How to get a speedup linear in the number of iterations on unsalted iterated password hashing?

Question

In their 2015 paper "More Rounds, Less Security?" Guo, Jean, Mouha and Nikolić claim in section 5.4 that one can recover a password $P$ given hashes of $D$ different passwords generated from $H^k(P)$ with about $T_1=\frac{2^n}{D\cdot k}$ hash evaluations.

Now I understand that using standard preimage search you are expected to find at least one preimage in $2^n/D$ evaluations of the full iterated hash, so $T_2=\frac{k\cdot 2^n}{D}$ hash evaluations.

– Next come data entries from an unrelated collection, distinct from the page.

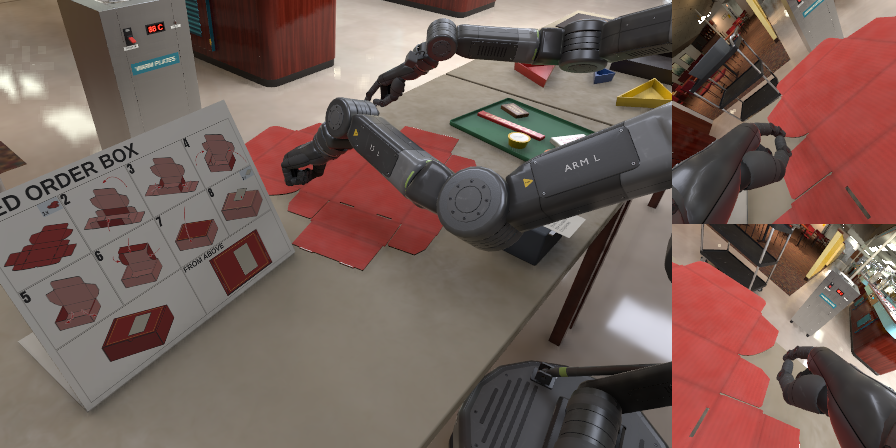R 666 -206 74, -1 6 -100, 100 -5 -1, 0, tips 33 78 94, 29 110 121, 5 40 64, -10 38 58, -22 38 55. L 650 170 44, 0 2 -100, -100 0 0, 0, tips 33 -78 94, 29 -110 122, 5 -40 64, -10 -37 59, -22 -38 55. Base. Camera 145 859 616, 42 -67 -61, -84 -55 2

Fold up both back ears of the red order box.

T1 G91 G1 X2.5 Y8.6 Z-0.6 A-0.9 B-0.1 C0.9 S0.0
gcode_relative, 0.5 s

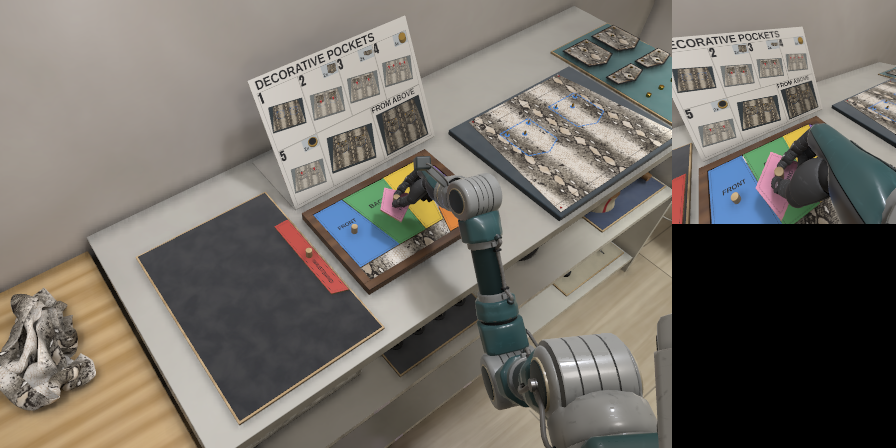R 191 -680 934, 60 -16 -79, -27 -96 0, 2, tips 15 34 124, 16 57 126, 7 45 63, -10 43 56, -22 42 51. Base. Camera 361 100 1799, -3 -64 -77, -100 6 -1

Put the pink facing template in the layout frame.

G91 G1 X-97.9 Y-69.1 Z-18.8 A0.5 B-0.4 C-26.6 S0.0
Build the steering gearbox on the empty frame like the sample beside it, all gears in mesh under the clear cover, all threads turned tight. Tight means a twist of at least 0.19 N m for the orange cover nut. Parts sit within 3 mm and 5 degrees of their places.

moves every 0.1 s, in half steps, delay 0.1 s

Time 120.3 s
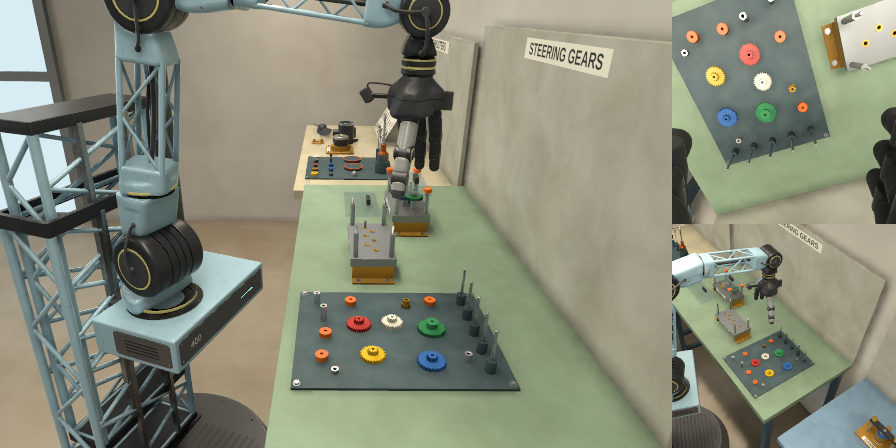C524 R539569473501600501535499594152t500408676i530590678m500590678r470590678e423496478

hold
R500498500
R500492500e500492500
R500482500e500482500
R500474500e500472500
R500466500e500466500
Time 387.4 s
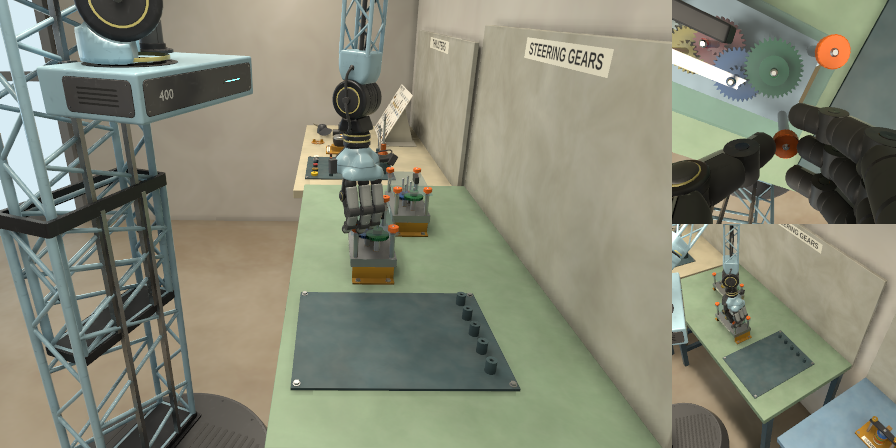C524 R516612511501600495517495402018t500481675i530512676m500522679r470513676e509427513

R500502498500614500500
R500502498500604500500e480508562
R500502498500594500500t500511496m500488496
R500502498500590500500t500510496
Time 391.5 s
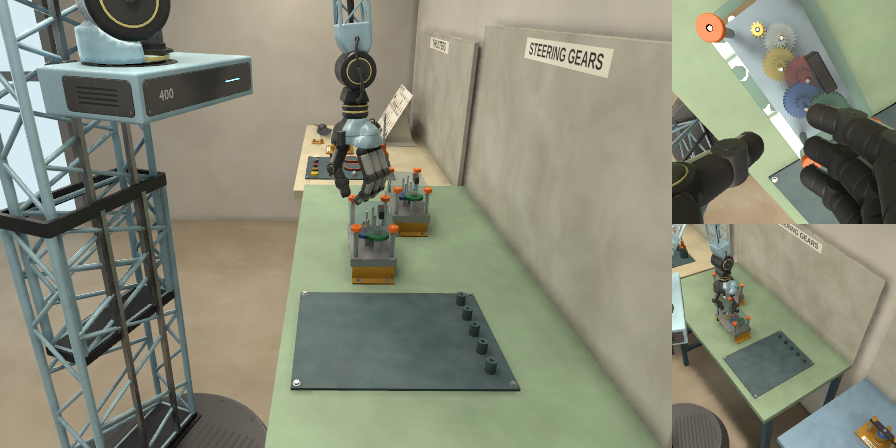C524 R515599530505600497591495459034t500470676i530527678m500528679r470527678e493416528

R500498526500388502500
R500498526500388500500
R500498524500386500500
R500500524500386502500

The reasoning given for $T_1$ is:

Now observe that the time complexity can be reduced by a factor of $k$. This is because evaluating one password guess requires $k$ evaluations of the hash function used inside [the password hash], but every additional guess has an additional cost of only one hash function evaluation. This effectively speeds up exhaustive search by a factor of $k$: given $D$ password hashes, recovering any of them has a time complexity of $2^n/(D \cdot k)$.

My question is now (based on my current understanding of the above quote):
Given $H^{i}(P)$ for $i\in\{1,\ldots,k\}$ using only one evaluation of $H$ how does one compute $H^k(P')$ for any $P'\neq P$?

Or asked differently but (hopefully) equivalently:
How exactly does this pre-image search speedup trick work where additional checks after the initial evaluation only cost one hash evaluation?

Answer 1

The only way I see to justify the claim is that the authors are thinking as follows thus it is not for any $P'\neq P,$ but specific $P'$ in that trail:

Compute $H^i(P),$ for $i=1,2,\ldots,k.$ This gives you the hash for $P,$ call it $H_0.$

Now define the sequence $P'_i=H^i(P),$ for $i\geq 1,2,3,\ldots.$

Evaluate $H^i(H_0)$ to obtain $H(P'_i),$ for $i\geq 1,2,3,\ldots,$ at extra cost of one evaluation each. Of course these $P_i'$ are almost certainly distinct until the trail length is comparable to square root of the hash output space.